In the previous chapter, feeling morose because he has received a negative response to a letter he sent to the masters of the various colleges and convinced that he has forever lost both Sue and the chance to be a university scholar, Jude finds the gates of the college shut because it is now after curfew. With his mason's chalk he had scrawled on the wall a quotation from the Book of Job, "I have understanding as well as you; I am not inferior "in fact, in the scene in the public house we realize that his understanding and his mental capacities are superior to those of the young men whose social position and wealth have granted them admission to an institution of higher learning.
After the moment captured in the plate, Jude runs out of the tavern, disgusted with both his auditors and himself, determined to see Sue in Lumsdon that very night. Although Hatherell shows the maid behind the bar cleaning a glass, in the text she like the other auditors is momentarily transfixed by Jude's performance; she then brings out the dozing landlord from the inner parlour to hear Jude.
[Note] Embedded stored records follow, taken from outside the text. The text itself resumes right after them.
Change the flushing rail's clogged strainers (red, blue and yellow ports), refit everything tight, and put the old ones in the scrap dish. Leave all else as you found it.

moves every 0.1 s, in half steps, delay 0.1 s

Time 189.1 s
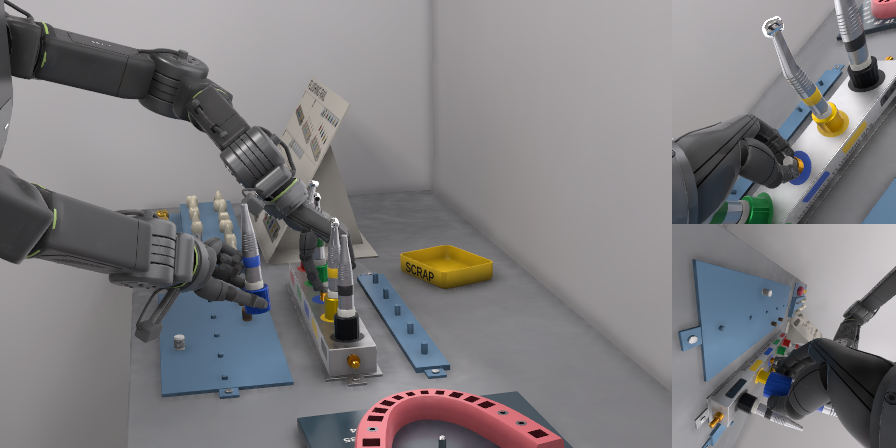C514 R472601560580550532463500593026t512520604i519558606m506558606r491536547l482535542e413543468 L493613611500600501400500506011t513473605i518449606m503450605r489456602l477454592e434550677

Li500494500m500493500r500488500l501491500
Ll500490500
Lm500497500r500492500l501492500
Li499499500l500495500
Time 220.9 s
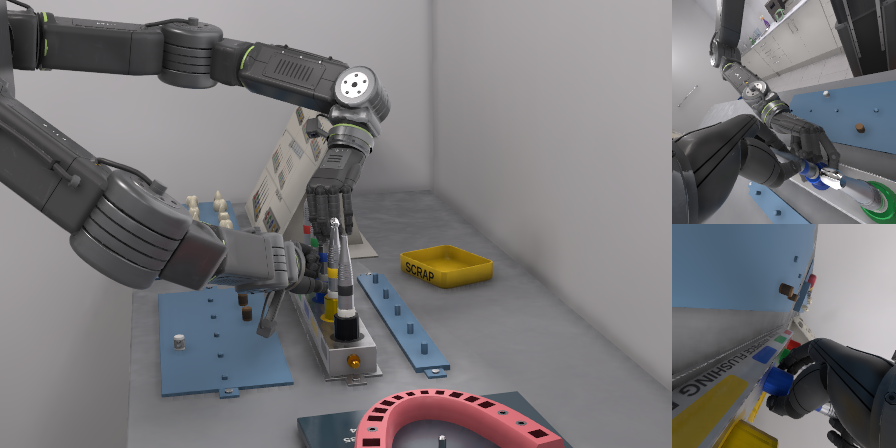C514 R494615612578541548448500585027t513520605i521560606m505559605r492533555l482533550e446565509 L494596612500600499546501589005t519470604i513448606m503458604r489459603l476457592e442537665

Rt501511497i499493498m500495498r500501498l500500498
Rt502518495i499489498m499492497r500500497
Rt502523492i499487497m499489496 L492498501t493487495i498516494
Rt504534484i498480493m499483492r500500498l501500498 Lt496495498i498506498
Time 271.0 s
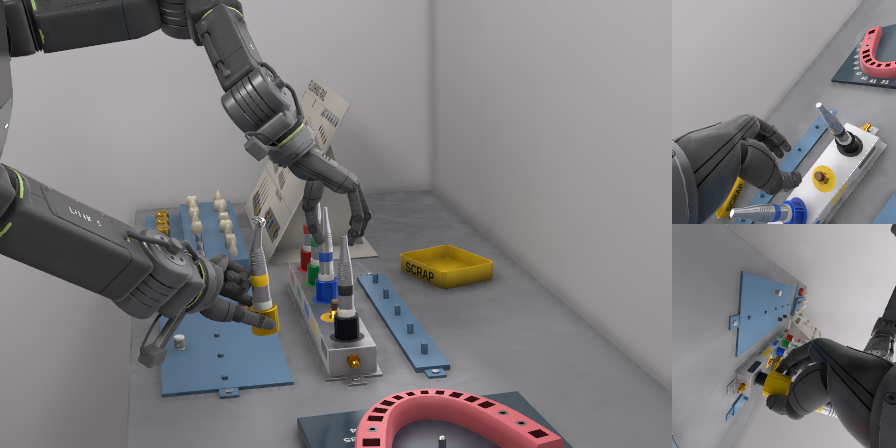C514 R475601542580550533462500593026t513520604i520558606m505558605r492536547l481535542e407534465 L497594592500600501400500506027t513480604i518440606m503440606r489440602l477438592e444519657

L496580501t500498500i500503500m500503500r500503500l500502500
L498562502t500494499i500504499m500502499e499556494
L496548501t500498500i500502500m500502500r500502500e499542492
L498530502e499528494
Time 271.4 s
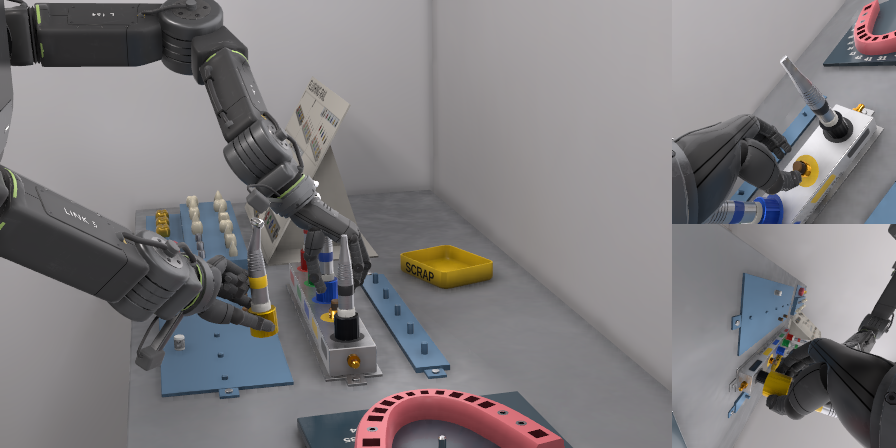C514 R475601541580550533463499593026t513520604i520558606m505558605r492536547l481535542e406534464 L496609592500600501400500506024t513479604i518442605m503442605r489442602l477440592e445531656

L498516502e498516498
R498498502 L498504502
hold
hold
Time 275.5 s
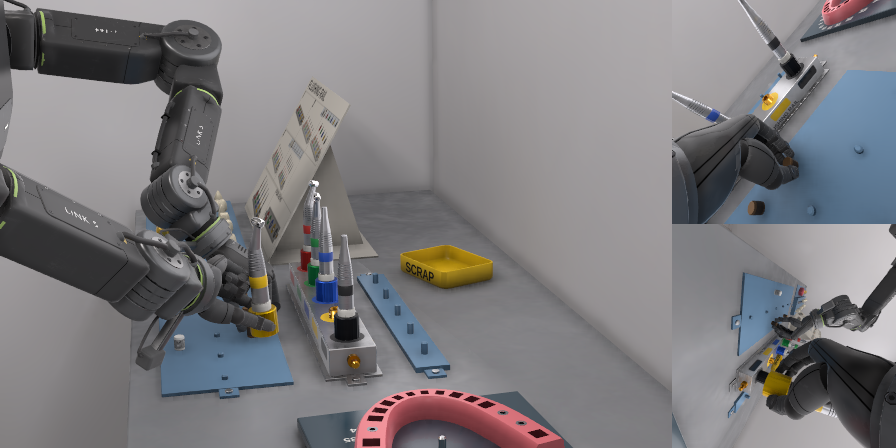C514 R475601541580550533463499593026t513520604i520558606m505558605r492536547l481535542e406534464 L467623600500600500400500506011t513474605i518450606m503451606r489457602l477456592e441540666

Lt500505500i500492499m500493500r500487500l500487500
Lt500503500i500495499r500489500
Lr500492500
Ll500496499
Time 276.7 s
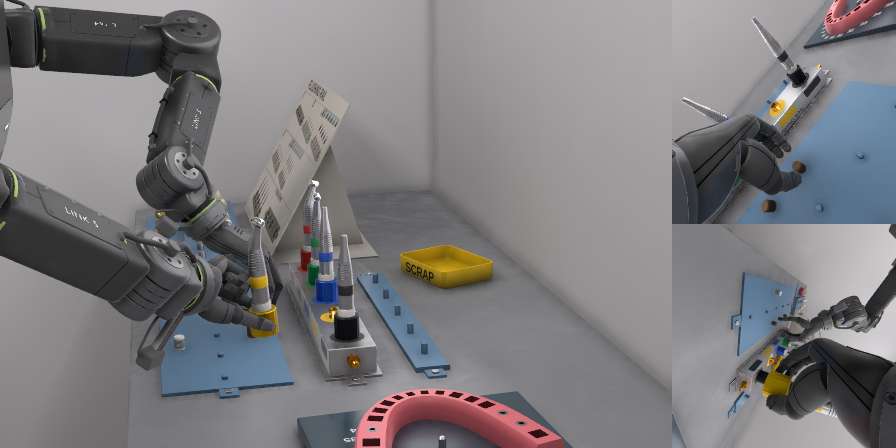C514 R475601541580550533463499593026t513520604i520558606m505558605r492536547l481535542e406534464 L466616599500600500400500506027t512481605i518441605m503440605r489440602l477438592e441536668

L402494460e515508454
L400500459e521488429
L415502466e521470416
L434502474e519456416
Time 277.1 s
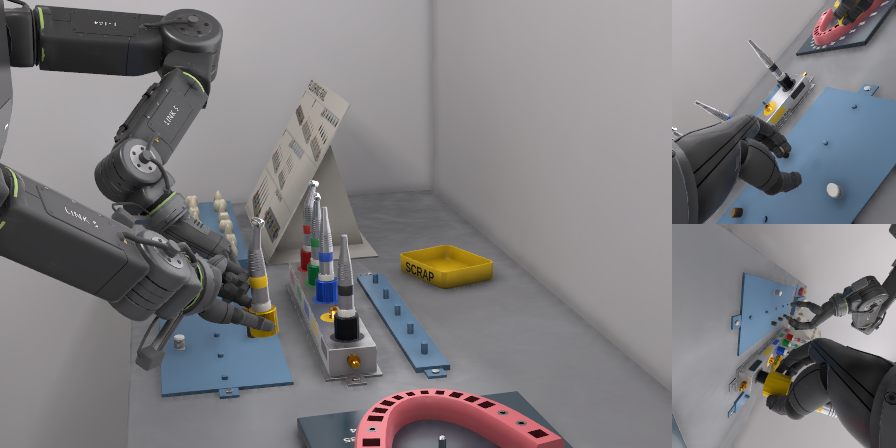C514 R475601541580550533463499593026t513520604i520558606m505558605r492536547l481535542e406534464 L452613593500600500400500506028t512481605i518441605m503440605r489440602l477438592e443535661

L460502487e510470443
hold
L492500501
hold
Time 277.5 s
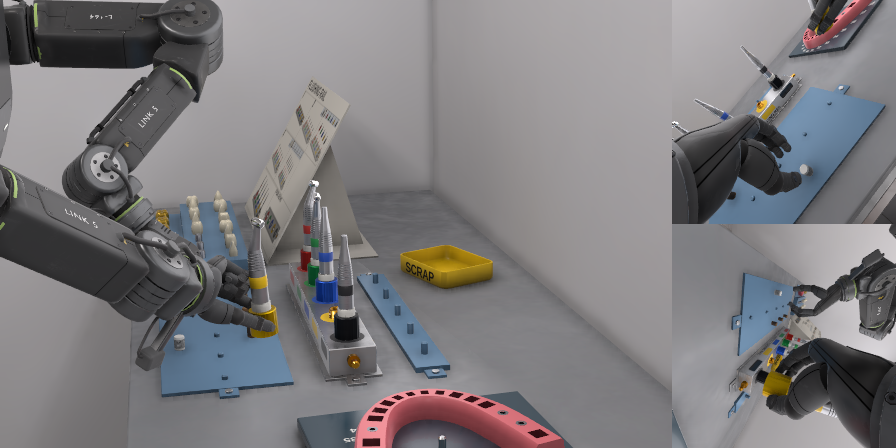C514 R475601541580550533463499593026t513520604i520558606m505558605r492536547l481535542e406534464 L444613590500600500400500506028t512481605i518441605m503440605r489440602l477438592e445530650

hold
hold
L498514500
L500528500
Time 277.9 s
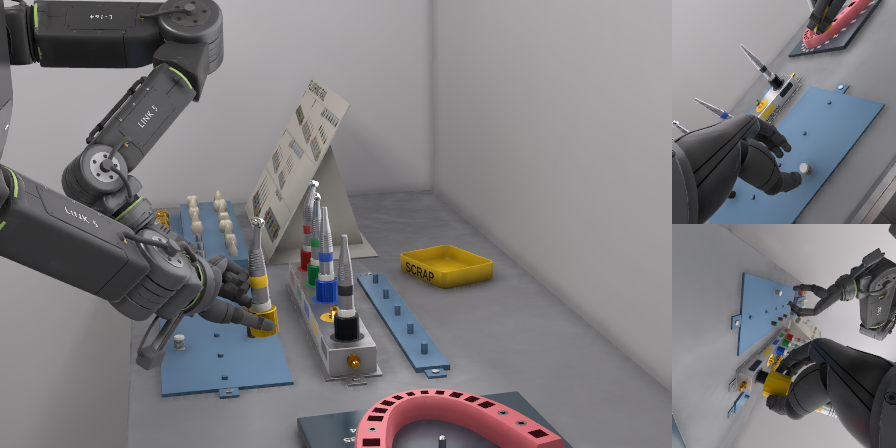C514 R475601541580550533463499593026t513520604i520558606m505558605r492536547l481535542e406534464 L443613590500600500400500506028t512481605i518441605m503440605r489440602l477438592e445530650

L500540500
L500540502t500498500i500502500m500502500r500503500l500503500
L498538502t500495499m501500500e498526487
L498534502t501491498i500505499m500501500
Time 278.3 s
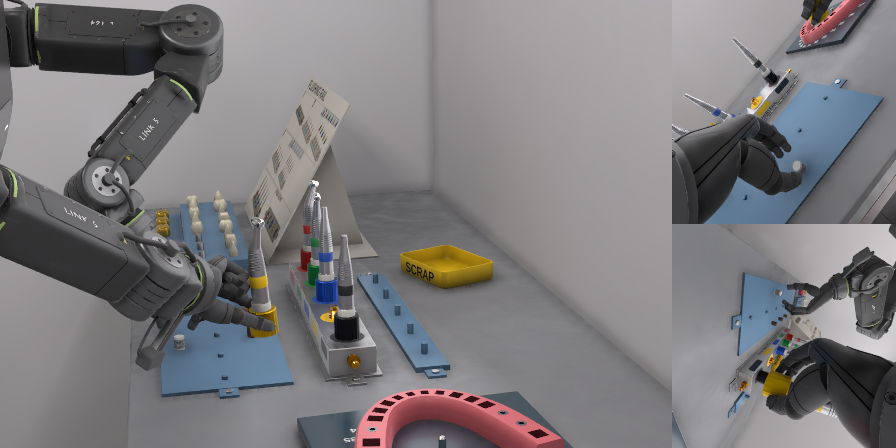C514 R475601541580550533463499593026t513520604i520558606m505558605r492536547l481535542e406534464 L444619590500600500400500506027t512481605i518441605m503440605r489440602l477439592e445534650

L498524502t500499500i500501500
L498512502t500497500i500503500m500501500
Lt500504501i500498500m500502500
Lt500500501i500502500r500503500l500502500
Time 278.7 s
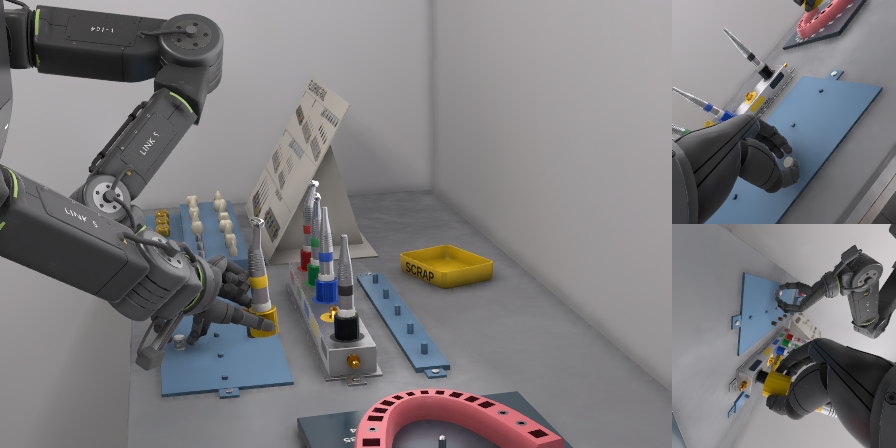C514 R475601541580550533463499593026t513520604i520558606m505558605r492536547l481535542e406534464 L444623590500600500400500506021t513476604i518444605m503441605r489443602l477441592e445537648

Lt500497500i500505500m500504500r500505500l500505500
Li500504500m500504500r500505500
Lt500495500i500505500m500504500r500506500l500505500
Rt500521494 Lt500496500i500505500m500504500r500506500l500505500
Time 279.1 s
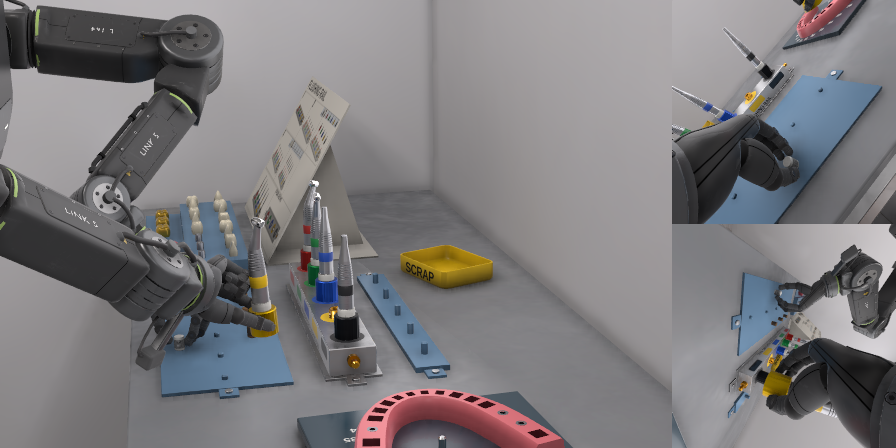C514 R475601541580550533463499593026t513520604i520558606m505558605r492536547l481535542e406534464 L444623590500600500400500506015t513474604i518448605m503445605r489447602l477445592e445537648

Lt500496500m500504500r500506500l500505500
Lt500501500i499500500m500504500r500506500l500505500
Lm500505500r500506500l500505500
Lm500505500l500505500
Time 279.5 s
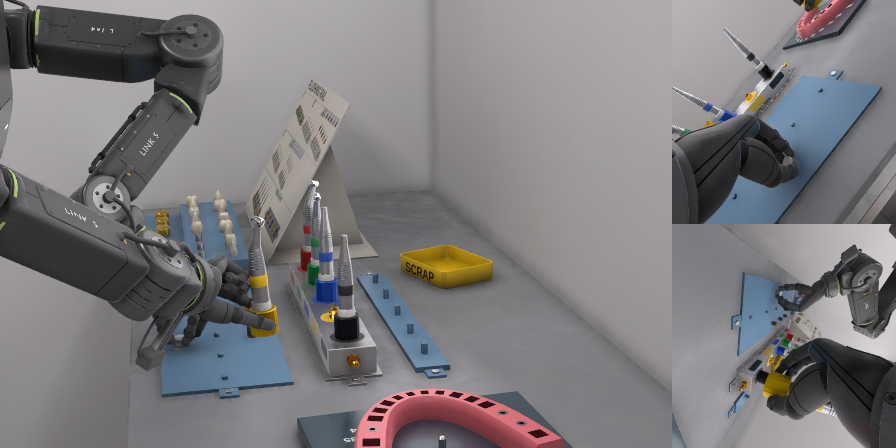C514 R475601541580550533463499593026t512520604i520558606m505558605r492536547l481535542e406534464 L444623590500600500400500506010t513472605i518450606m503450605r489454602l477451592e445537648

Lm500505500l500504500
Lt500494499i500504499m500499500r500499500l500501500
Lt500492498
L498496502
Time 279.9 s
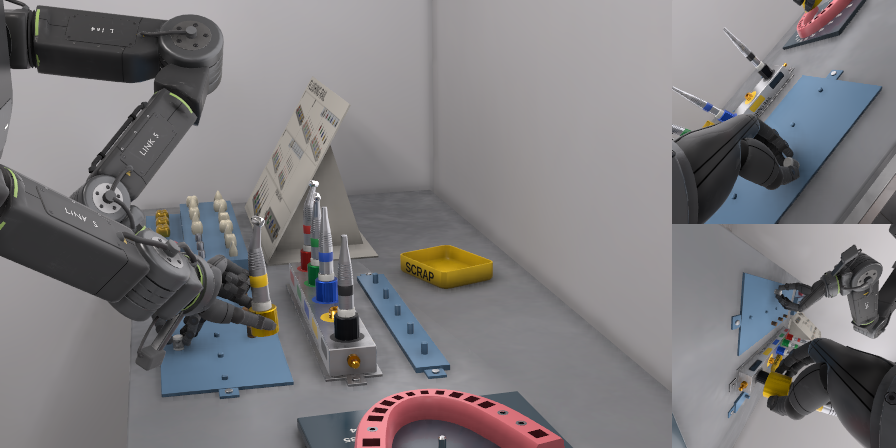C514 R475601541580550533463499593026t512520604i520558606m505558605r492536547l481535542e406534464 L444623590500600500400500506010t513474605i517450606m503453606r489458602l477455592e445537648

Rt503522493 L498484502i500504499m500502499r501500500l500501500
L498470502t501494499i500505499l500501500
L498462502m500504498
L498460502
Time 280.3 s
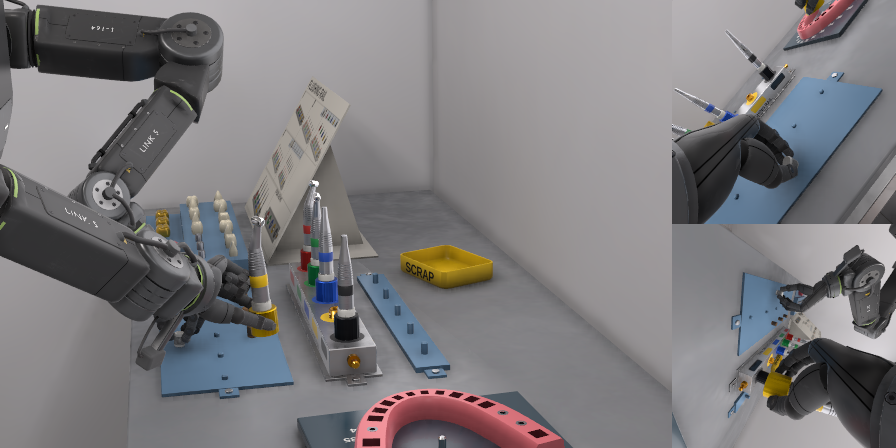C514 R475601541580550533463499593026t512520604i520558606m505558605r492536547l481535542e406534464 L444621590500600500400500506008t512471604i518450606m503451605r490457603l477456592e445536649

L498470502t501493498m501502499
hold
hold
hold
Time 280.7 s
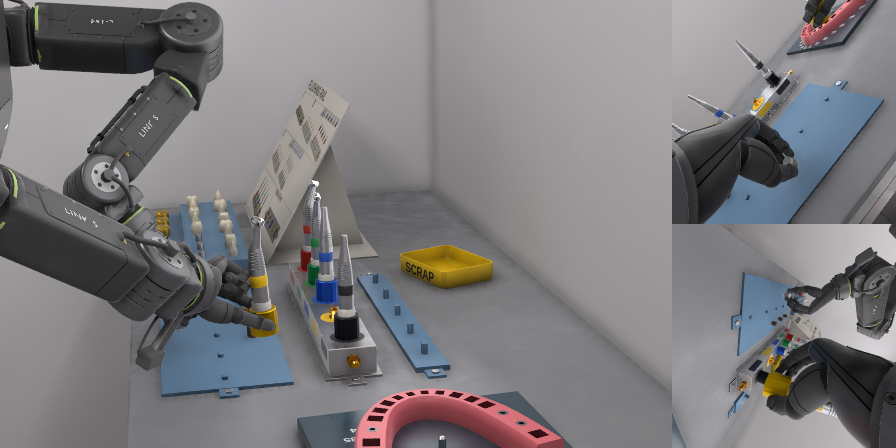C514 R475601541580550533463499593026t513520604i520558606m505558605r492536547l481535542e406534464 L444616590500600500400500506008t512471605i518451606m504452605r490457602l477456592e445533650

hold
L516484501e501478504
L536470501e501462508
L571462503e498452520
Closer to us than any other figures in the room, Jude is in the dark, as if standing on the stage beyond the footlights, whereas the other actors are seen in the full glare of a gas lamp. "I'd lick 'em on their own ground if they'd give me a chance," mutters a sullen Jude regarding his own scholarship, but of course society will never give a poor man such as Jude such an opportunity.
Hardy, Thomas. Jude the Obscure, ed. Dennis Taylor. Harmondsworth: Penguin, 1998.